Department of Computer Science, Universidad de Alcalá, Politechnic School, Alcala de Henares, 28805, Spain.
Department of Nursing and Physiotherapy, Universidad de Alcalá, Faculty of Medicine and Health Sciences, Alcala de Henares, 28805, Spain.
Comput Biol Med. 2024 May;174:108469. doi: 10.1016/j.compbiomed.2024.108469. Epub 2024 Apr 14.
This research addresses the problem of detecting acute respiratory, urinary tract, and other infectious diseases in elderly nursing home residents using machine learning algorithms. The study analyzes data extracted from multiple vital signs and other contextual information for diagnostic purposes. The daily data collection process encounters sampling constraints due to weekends, holidays, shift changes, staff turnover, and equipment breakdowns, resulting in numerous nulls, repeated readings, outliers, and meaningless values. The short time series generated also pose a challenge to analysis, preventing the extraction of seasonal information or consistent trends. Blind data collection results in most of the data coming from periods when residents are healthy, resulting in excessively imbalanced data. This study proposes a data cleaning process and then builds a mechanism that reproduces the basal activity of the residents to improve the classification of the disease. The results show that the proposed basal module-assisted machine learning techniques allow anticipating diagnostics 2, 3 or 4 days before doctors decide to start treatment with antibiotics, achieving a performance measured by the area-under-the-curve metric of 0.857. The contributions of this work are: (1) a new data cleaning process; (2) the analysis of contextual information to improve data quality; (3) the generation of a baseline measure for relative comparison; and (4) the use of either binary (disease/no disease) or multiclass classification, differentiating among types of infections and showing the advantages of multiclass versus binary classification.

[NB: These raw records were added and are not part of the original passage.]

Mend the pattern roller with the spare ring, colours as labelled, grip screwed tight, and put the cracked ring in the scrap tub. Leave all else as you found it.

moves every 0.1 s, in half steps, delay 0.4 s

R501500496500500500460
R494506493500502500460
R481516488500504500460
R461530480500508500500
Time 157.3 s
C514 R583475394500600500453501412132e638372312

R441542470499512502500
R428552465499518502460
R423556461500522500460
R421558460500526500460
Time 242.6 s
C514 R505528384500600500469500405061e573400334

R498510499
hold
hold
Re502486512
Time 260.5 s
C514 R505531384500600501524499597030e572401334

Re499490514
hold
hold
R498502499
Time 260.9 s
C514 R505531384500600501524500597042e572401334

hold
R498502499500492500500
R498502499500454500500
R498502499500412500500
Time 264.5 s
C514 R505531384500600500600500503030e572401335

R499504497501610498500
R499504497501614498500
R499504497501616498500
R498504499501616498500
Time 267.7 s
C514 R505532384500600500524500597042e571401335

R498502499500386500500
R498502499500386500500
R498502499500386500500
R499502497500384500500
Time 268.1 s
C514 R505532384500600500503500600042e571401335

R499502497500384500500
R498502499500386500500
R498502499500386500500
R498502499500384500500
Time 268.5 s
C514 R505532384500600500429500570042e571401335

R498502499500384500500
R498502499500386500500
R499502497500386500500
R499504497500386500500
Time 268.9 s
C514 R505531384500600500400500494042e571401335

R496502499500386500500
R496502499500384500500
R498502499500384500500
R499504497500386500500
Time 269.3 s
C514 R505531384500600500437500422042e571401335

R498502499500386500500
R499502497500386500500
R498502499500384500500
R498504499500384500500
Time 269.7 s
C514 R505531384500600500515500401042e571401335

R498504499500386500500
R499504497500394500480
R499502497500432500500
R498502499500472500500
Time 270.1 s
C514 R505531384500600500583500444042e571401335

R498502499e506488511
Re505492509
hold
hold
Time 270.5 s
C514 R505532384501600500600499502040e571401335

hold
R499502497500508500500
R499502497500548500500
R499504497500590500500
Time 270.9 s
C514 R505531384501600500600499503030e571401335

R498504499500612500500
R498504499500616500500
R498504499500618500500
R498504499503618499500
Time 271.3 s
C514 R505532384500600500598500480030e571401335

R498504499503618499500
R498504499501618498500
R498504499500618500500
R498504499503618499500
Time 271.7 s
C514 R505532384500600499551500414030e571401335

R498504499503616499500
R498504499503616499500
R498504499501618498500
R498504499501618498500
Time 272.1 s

From a medical point of view, the anticipated detection of infectious diseases in institutionalized individuals is brand new.
本研究旨在利用机器学习算法检测养老院老年居民的急性呼吸道、尿路感染和其他传染病。该研究分析了为诊断目的而从多个生命体征和其他上下文信息中提取的数据。由于周末、节假日、班次变更、员工更替和设备故障,日常数据采集过程中会遇到采样限制,导致出现大量空值、重复读数、异常值和无意义的值。生成的短时间序列也对分析构成挑战,无法提取季节性信息或一致的趋势。盲目数据采集导致大部分数据来自居民健康时期,从而导致数据严重失衡。本研究提出了一种数据清理流程,然后构建了一种机制,复制居民的基本活动,以改善疾病分类。结果表明,所提出的基于基本模块的机器学习技术能够在医生决定开始使用抗生素治疗前 2、3 或 4 天提前进行诊断,通过曲线下面积度量指标,实现了 0.857 的性能。本工作的贡献在于:(1)一种新的数据清理流程;(2)对上下文信息的分析,以提高数据质量;(3)生成基线度量值,用于相对比较;(4)使用二进制(疾病/无疾病)或多类分类,区分不同类型的感染,并展示多类分类相对于二进制分类的优势。从医学角度来看,机构化个体中传染病的预期检测是全新的。